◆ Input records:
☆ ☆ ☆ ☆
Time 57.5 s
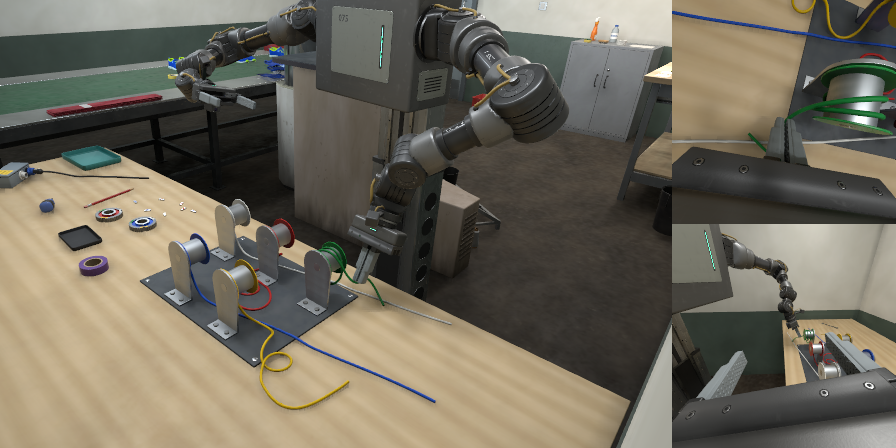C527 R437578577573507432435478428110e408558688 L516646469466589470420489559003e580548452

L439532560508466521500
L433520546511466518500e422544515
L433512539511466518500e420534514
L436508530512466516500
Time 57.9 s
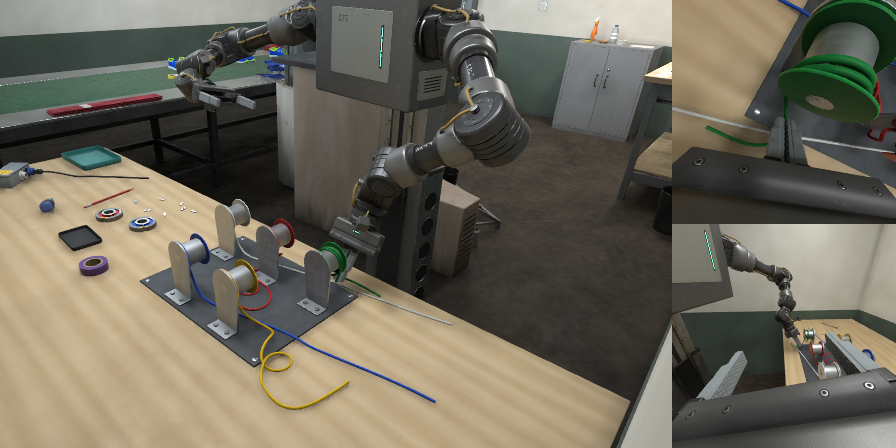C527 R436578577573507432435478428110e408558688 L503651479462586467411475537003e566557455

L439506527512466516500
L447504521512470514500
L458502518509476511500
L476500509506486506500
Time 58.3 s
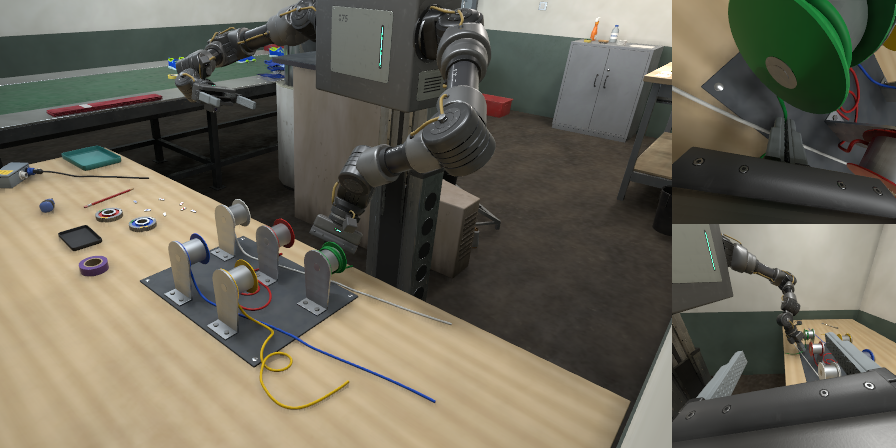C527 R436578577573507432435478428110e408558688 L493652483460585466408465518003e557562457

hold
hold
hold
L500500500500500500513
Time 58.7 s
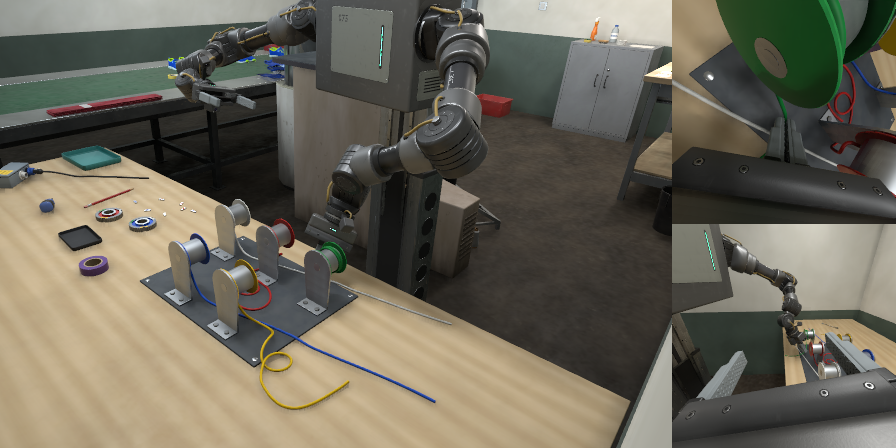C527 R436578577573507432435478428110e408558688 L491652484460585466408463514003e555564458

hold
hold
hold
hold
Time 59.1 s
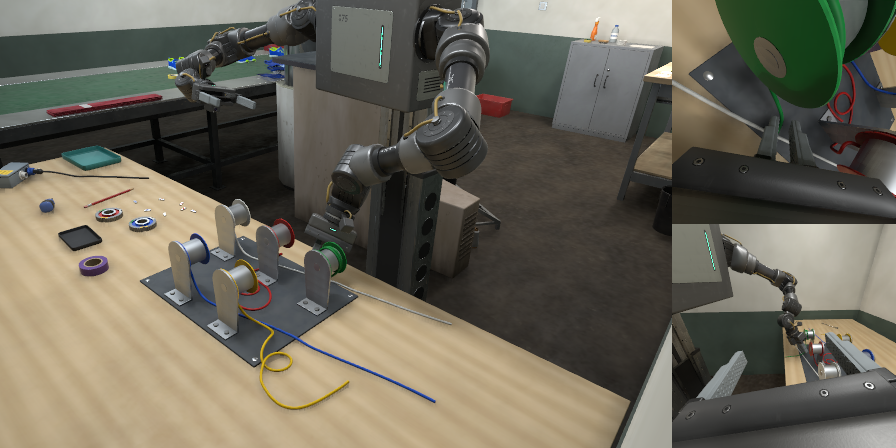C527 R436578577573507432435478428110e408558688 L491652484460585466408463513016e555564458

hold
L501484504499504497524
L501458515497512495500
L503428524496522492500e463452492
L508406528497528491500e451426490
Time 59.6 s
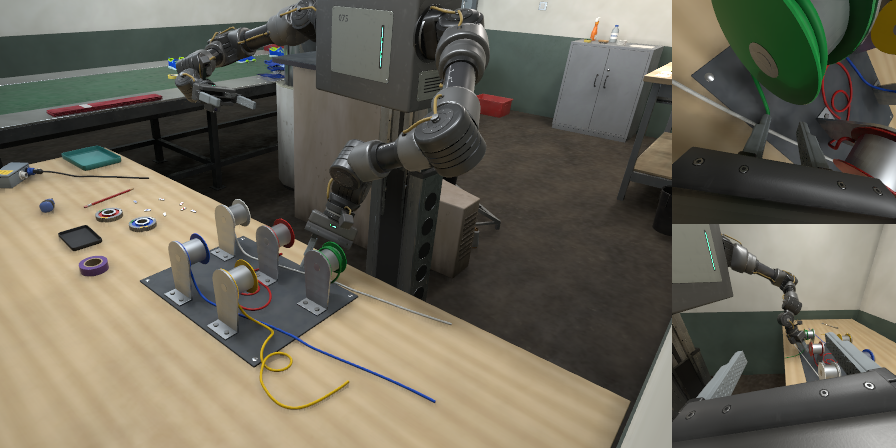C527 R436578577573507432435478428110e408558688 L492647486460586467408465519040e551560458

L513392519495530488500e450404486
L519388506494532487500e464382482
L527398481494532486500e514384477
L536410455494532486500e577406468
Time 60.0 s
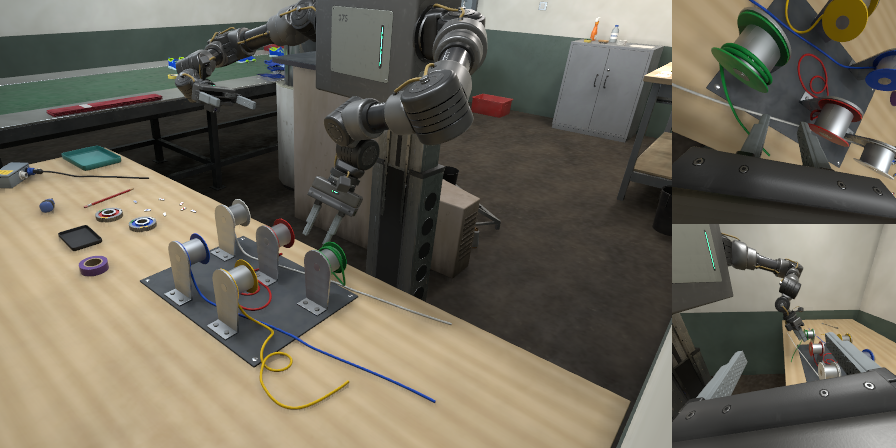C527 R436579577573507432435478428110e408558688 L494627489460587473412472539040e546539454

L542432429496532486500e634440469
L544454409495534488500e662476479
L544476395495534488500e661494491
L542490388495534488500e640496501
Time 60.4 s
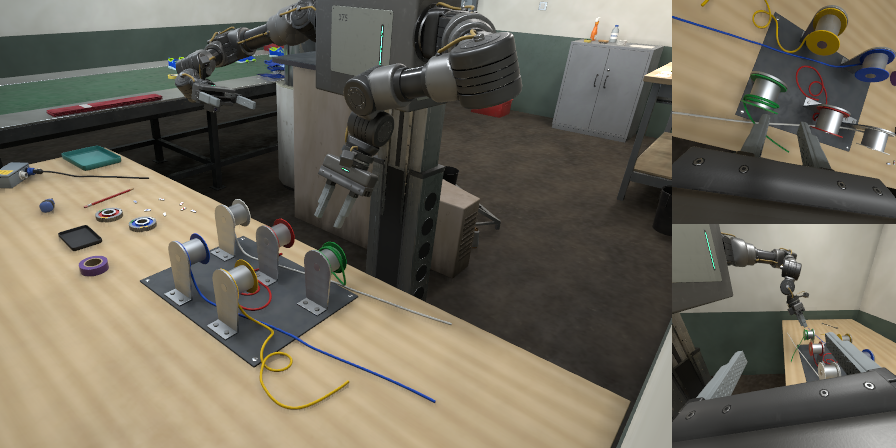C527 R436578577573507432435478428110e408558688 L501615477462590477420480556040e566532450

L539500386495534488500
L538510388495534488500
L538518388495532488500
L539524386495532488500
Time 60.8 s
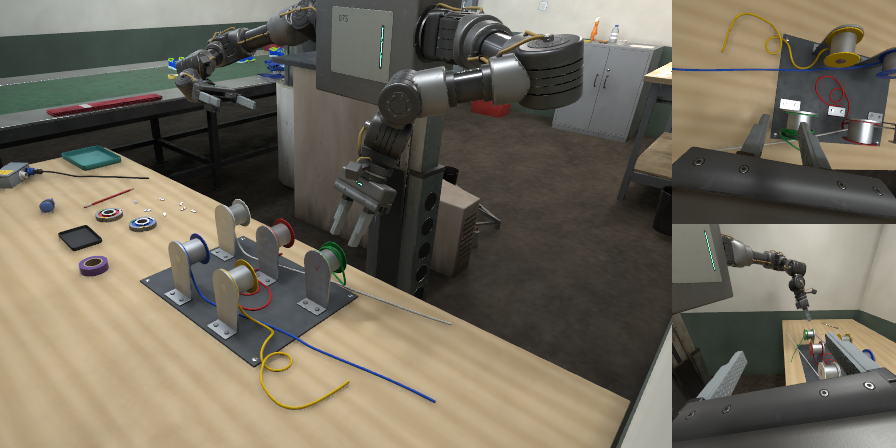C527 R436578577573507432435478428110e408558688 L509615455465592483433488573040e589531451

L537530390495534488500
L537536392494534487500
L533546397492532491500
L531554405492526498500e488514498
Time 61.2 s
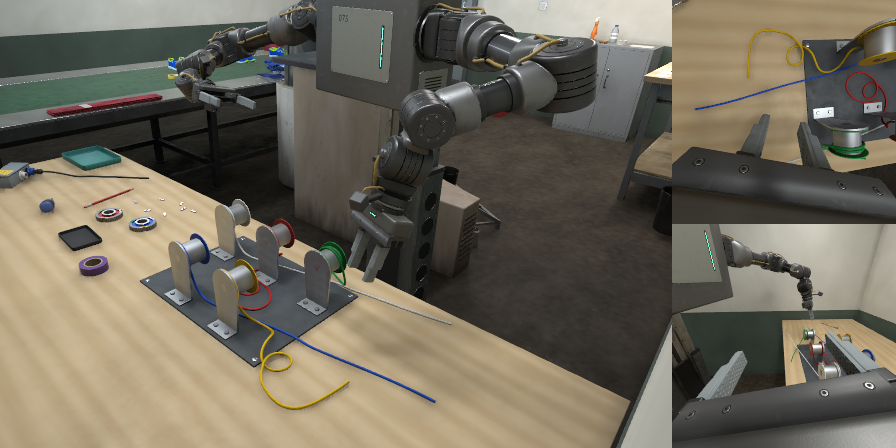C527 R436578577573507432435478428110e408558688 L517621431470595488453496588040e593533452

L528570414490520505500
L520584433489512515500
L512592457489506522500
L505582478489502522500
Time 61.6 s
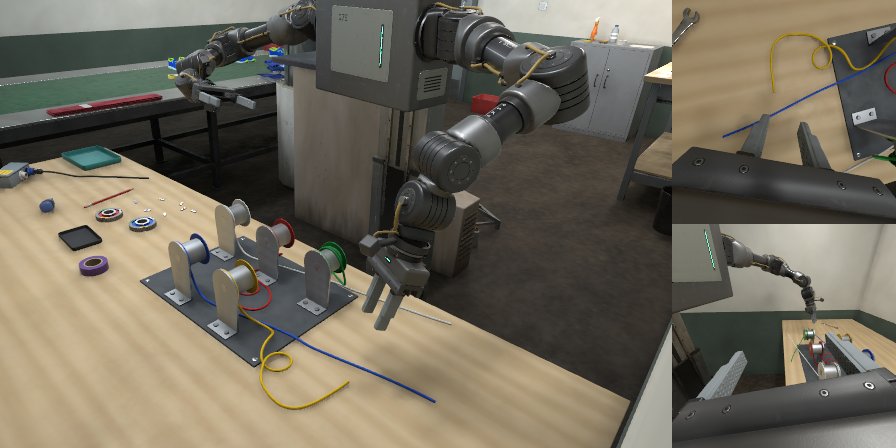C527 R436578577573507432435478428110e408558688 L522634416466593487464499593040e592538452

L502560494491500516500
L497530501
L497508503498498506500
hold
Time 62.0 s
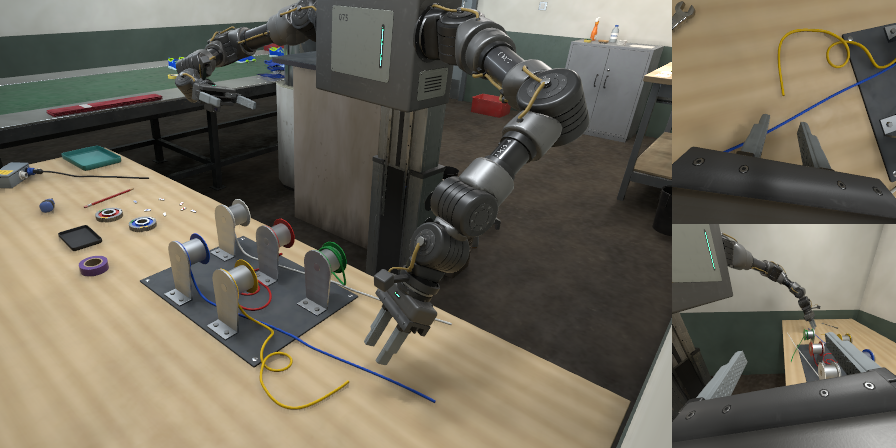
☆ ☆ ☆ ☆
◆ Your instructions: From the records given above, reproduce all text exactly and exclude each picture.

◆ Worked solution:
Time 57.5 s
C527 R437578577573507432435478428110e408558688 L516646469466589470420489559003e580548452

L439532560508466521500
L433520546511466518500e422544515
L433512539511466518500e420534514
L436508530512466516500
Time 57.9 s
C527 R436578577573507432435478428110e408558688 L503651479462586467411475537003e566557455

L439506527512466516500
L447504521512470514500
L458502518509476511500
L476500509506486506500
Time 58.3 s
C527 R436578577573507432435478428110e408558688 L493652483460585466408465518003e557562457

hold
hold
hold
L500500500500500500513
Time 58.7 s
C527 R436578577573507432435478428110e408558688 L491652484460585466408463514003e555564458

hold
hold
hold
hold
Time 59.1 s
C527 R436578577573507432435478428110e408558688 L491652484460585466408463513016e555564458

hold
L501484504499504497524
L501458515497512495500
L503428524496522492500e463452492
L508406528497528491500e451426490
Time 59.6 s
C527 R436578577573507432435478428110e408558688 L492647486460586467408465519040e551560458

L513392519495530488500e450404486
L519388506494532487500e464382482
L527398481494532486500e514384477
L536410455494532486500e577406468
Time 60.0 s
C527 R436579577573507432435478428110e408558688 L494627489460587473412472539040e546539454

L542432429496532486500e634440469
L544454409495534488500e662476479
L544476395495534488500e661494491
L542490388495534488500e640496501
Time 60.4 s
C527 R436578577573507432435478428110e408558688 L501615477462590477420480556040e566532450

L539500386495534488500
L538510388495534488500
L538518388495532488500
L539524386495532488500
Time 60.8 s
C527 R436578577573507432435478428110e408558688 L509615455465592483433488573040e589531451

L537530390495534488500
L537536392494534487500
L533546397492532491500
L531554405492526498500e488514498
Time 61.2 s
C527 R436578577573507432435478428110e408558688 L517621431470595488453496588040e593533452

L528570414490520505500
L520584433489512515500
L512592457489506522500
L505582478489502522500
Time 61.6 s
C527 R436578577573507432435478428110e408558688 L522634416466593487464499593040e592538452

L502560494491500516500
L497530501
L497508503498498506500
hold
Time 62.0 s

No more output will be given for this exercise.